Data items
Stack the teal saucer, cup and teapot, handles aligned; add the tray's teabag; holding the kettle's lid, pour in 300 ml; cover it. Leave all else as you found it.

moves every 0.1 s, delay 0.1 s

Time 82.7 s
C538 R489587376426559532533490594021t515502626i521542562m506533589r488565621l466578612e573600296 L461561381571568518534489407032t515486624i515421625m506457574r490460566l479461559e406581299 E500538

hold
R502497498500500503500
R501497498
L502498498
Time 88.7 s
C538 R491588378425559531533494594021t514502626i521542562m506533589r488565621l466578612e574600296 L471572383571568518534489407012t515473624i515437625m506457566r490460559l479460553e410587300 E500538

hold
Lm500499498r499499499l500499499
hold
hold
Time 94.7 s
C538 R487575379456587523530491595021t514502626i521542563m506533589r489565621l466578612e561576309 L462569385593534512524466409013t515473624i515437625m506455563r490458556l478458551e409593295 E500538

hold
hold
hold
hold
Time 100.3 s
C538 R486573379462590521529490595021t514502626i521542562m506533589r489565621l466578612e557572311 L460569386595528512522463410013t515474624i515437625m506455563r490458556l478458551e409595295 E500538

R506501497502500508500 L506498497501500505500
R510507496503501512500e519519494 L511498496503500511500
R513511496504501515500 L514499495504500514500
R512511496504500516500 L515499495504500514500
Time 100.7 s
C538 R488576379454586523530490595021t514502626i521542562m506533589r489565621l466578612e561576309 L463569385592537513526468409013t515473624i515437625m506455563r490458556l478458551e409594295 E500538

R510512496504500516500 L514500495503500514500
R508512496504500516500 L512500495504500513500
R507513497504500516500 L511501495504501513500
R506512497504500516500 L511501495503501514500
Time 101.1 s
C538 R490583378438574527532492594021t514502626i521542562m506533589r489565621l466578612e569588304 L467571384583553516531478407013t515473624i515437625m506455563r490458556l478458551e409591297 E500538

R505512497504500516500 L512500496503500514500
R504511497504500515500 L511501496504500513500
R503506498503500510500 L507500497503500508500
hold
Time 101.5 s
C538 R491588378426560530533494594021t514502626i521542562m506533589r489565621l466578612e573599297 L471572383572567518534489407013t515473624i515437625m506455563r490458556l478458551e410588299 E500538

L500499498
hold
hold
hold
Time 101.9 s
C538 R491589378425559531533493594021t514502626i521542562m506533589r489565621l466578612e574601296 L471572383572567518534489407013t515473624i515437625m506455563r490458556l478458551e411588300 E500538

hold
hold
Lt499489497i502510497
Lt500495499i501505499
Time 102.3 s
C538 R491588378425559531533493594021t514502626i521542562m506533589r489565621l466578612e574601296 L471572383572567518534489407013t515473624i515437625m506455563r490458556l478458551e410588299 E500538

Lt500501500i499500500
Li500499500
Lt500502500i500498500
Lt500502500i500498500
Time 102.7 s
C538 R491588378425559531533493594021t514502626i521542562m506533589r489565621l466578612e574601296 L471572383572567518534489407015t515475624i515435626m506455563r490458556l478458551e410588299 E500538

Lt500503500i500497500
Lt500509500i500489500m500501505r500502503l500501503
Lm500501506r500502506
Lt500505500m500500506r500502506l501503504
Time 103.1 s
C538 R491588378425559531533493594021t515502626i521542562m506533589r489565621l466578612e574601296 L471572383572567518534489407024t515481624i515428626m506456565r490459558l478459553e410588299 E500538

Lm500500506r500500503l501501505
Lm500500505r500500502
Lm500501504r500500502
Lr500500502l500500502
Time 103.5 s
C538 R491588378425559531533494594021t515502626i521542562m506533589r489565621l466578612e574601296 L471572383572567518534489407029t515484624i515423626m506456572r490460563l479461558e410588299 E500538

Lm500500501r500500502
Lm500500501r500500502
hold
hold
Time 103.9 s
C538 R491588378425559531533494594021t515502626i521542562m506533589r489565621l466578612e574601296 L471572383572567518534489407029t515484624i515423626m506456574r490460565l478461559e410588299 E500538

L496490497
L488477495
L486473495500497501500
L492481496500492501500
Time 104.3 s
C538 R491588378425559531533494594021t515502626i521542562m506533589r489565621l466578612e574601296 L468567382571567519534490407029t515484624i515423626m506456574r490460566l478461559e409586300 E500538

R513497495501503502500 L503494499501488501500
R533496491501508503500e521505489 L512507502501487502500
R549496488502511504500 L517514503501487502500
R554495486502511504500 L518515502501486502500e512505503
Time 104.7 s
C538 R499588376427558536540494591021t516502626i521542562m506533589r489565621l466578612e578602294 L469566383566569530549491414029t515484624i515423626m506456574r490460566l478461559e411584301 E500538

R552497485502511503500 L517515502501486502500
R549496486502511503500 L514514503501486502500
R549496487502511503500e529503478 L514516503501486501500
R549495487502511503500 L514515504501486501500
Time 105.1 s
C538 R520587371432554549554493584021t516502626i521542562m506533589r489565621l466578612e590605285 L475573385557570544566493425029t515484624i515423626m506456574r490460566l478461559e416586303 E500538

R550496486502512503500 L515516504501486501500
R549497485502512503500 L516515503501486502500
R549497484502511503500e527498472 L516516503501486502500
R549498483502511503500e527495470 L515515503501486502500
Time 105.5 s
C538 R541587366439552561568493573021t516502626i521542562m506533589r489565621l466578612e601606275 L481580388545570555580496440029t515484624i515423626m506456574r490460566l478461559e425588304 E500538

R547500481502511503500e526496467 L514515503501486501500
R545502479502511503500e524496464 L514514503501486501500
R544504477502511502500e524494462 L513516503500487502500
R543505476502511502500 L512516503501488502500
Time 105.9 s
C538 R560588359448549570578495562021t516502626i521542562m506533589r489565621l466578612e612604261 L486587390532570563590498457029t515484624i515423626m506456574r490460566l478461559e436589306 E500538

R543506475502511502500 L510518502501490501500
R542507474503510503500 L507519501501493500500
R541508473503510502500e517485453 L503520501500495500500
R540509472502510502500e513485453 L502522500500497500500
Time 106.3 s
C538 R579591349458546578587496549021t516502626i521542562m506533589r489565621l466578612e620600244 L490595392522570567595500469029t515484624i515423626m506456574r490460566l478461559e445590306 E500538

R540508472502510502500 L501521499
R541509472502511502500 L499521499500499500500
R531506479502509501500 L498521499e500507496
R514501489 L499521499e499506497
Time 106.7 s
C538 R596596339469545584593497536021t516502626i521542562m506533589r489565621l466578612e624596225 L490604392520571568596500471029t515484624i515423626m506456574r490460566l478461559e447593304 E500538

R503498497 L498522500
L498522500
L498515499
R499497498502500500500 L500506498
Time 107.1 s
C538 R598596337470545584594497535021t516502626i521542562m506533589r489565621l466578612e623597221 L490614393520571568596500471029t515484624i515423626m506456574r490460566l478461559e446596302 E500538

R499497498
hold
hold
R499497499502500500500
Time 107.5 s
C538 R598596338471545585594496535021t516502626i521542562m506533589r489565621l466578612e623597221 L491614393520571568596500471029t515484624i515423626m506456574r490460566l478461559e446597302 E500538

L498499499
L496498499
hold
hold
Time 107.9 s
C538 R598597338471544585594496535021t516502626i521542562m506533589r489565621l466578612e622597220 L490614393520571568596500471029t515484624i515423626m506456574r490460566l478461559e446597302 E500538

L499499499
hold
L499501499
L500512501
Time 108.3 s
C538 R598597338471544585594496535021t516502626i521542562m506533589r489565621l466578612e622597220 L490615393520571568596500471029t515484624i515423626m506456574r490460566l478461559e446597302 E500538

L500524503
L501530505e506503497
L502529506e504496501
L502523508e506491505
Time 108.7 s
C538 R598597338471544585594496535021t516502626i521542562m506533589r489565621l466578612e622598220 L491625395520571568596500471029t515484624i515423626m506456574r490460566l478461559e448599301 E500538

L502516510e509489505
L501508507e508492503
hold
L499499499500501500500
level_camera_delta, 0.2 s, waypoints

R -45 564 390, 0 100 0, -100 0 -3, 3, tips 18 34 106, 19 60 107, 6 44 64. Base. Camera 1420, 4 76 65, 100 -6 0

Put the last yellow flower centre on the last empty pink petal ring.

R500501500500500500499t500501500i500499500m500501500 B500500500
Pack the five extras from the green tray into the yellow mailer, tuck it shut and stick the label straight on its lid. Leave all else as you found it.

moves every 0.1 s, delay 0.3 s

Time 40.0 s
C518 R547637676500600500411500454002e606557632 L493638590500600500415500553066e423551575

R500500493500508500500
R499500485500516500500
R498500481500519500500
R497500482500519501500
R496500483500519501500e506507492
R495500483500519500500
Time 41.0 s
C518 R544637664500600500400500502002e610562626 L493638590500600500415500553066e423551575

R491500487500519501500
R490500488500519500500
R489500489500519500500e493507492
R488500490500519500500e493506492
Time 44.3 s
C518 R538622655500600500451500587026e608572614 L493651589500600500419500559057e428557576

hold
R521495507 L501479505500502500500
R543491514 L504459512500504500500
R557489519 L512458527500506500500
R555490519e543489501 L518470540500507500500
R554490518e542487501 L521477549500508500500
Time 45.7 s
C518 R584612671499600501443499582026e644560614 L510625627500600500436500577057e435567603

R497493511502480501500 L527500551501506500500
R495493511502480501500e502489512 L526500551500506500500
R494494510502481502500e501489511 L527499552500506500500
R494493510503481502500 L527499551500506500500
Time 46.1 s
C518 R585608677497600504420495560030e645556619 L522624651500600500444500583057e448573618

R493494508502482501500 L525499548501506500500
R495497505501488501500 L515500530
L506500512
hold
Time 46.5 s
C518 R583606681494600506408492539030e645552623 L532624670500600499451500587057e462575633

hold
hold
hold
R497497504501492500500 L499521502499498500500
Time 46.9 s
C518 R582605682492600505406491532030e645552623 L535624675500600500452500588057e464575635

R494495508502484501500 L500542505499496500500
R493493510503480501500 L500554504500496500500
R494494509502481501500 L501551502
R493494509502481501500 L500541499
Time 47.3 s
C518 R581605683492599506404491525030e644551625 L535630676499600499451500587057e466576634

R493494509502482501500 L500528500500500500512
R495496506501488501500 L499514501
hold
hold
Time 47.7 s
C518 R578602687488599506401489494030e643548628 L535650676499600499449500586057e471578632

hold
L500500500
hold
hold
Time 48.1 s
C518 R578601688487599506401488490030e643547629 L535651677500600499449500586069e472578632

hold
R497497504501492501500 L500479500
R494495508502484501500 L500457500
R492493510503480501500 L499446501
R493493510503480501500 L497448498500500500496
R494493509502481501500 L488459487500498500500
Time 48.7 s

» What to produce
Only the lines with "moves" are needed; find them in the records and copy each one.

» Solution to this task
moves every 0.1 s, delay 0.1 s
moves every 0.1 s, delay 0.3 s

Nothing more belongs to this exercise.